The pursuit of self-interest can lead to enlightenment, but the government has to set some rules, and commensurately has to exact some penalties then. I don't think pro free market bloggers should worry about criticisms such as the above being heaped on free markets. In fact, I fear that in trying to employ unconditional defences of free markets, they are opening themselves to criticism, but still criticism that they should not have to answer to. But if that criticism is not warranted in the first place, then why is an unmitigated defence of free markets warranted? That also does not mean one should blithely ignore any and all critiques. As in the case of the first point above, government always will have to keep a watch over polluting practices of corporations, at least until due pressure from shareholders can let them pass the baton of policing.

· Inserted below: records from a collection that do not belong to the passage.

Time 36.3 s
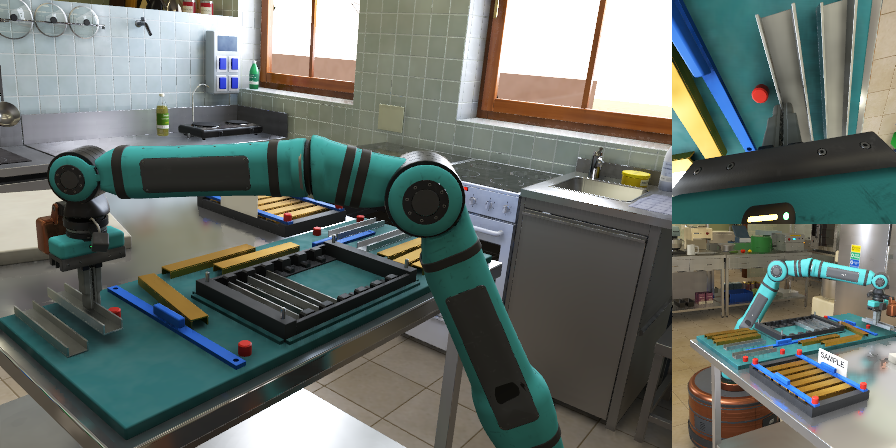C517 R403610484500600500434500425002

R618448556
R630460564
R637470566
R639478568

In many ways, the free market is its own defence as well as its own bugaboo.. But the important point is to distinguish criticism that questions the nature
of free markets from criticism that questions the rules of the game. As far as the former is concerned, like I said, hey, so what?
: Girish reminds me of a very important point that I have missed. It is the non-economic institutions, political and others (including even the tiniest units like family), that really contribute the essential soul-lending framework to the free market. They foster values which mitigate some of the harsher aspects of the market.